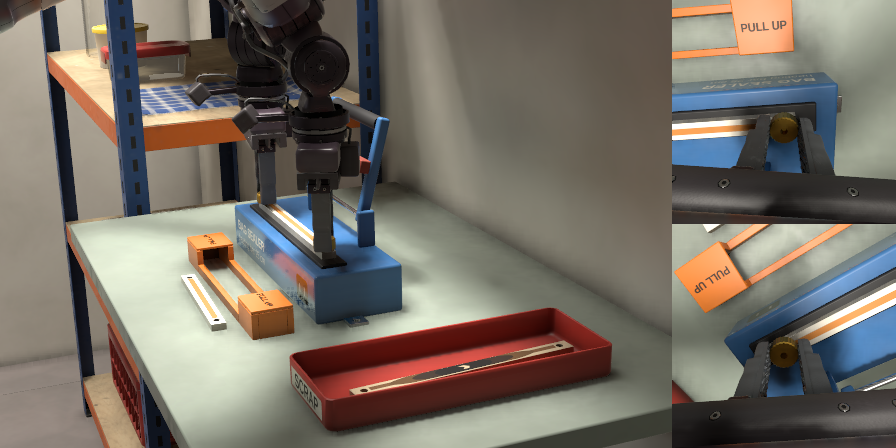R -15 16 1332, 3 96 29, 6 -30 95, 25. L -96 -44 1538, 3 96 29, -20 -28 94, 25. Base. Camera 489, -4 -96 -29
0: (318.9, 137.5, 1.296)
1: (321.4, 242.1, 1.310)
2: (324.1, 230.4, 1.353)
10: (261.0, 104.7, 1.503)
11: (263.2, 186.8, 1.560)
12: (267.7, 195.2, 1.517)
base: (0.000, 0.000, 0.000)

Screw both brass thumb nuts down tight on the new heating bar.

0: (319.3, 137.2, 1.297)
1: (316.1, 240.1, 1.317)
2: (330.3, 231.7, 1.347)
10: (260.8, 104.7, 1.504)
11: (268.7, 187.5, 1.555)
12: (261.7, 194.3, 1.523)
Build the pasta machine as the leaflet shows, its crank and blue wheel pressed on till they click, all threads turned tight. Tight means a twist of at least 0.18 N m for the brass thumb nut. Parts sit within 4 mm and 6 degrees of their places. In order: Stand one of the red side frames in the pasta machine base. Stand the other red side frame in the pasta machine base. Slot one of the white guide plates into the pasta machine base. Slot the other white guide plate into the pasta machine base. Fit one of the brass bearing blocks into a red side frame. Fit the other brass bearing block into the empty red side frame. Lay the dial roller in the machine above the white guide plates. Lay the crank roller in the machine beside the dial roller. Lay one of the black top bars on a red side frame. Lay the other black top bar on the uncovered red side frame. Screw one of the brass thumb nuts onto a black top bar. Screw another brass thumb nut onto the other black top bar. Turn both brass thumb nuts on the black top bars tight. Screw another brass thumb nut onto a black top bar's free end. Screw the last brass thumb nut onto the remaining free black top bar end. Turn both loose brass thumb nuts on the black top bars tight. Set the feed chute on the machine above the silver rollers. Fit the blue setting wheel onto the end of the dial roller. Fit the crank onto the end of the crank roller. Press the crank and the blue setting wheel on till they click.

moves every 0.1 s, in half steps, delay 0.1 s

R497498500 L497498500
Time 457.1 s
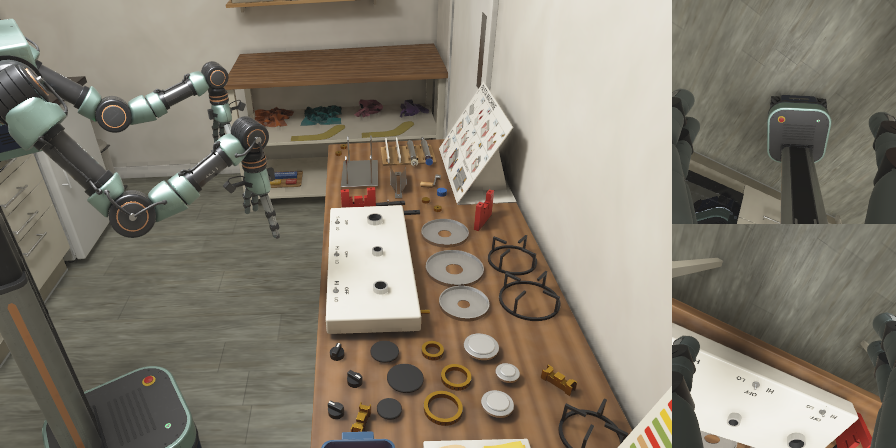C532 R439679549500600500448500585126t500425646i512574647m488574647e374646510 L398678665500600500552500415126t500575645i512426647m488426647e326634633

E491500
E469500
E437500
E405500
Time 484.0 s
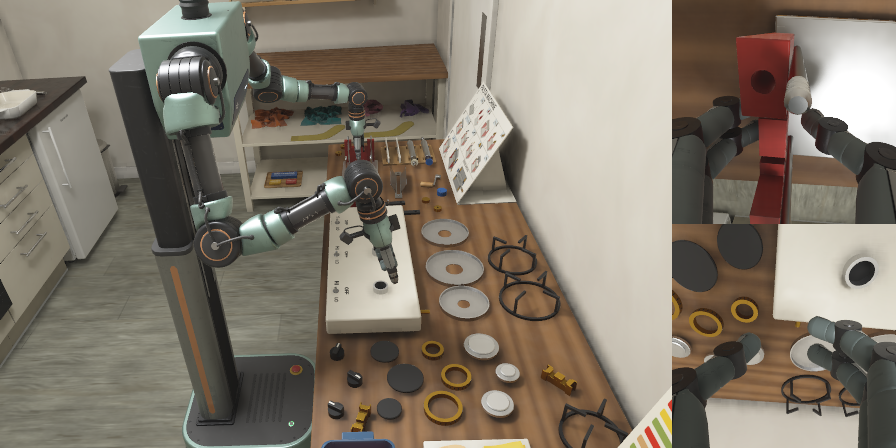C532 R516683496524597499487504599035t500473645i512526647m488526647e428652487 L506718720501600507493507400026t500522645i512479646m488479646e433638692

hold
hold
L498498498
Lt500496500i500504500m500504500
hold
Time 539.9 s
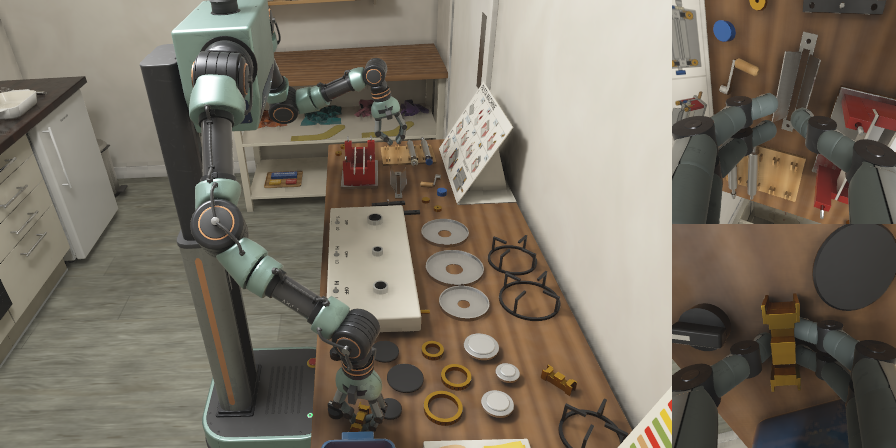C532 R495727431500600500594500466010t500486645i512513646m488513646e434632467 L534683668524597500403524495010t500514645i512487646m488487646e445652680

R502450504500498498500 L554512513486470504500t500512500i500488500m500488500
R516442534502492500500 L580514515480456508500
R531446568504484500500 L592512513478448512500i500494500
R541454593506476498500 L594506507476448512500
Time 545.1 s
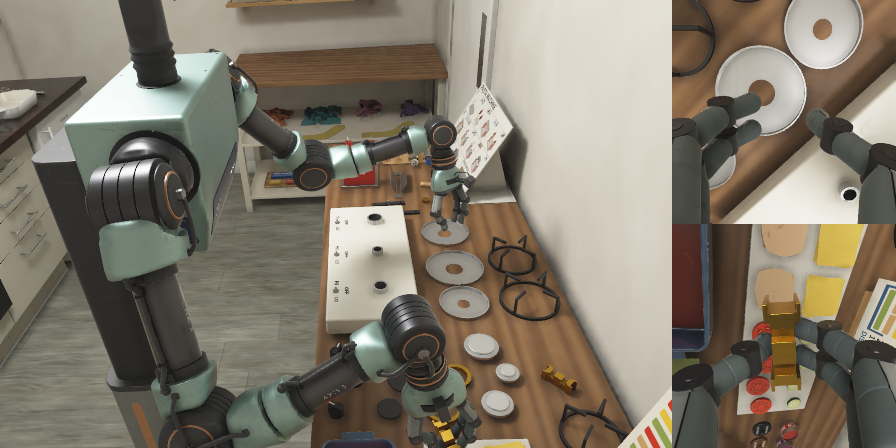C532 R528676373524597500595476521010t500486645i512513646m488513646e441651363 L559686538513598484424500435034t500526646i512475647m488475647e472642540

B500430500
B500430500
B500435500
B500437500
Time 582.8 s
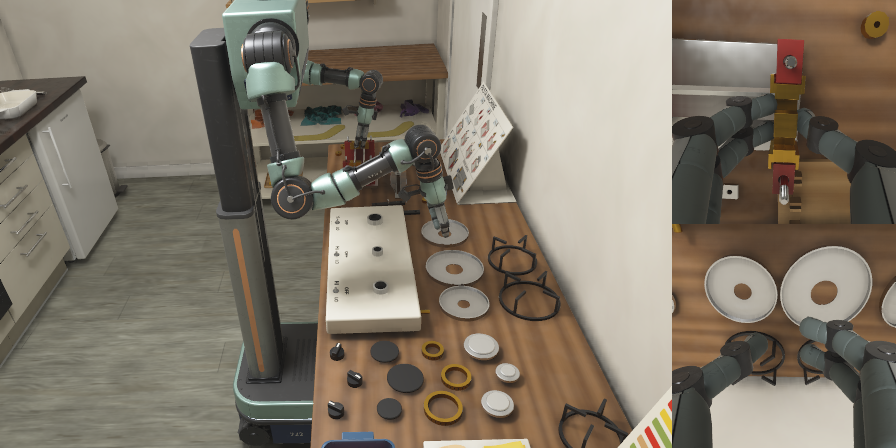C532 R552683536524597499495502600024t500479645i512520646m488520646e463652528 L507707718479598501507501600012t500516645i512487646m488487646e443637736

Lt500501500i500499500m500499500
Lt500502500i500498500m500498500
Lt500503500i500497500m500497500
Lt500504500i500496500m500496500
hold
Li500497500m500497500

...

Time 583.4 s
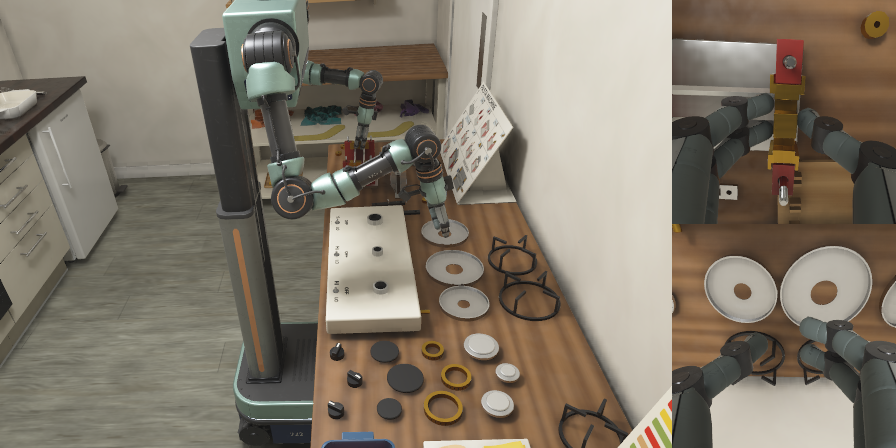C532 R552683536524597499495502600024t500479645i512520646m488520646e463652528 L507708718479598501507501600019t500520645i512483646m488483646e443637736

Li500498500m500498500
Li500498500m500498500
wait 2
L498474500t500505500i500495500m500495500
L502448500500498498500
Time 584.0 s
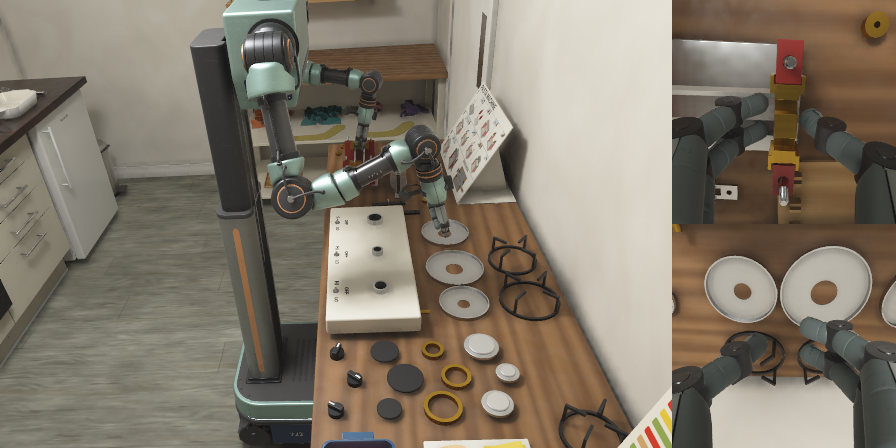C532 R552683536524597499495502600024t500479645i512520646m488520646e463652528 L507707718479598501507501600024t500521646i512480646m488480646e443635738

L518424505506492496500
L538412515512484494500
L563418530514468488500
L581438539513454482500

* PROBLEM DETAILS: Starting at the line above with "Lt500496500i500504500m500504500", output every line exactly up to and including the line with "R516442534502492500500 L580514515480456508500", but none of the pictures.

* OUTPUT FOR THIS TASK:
Lt500496500i500504500m500504500
hold
Time 539.9 s
C532 R495727431500600500594500466010t500486645i512513646m488513646e434632467 L534683668524597500403524495010t500514645i512487646m488487646e445652680

R502450504500498498500 L554512513486470504500t500512500i500488500m500488500
R516442534502492500500 L580514515480456508500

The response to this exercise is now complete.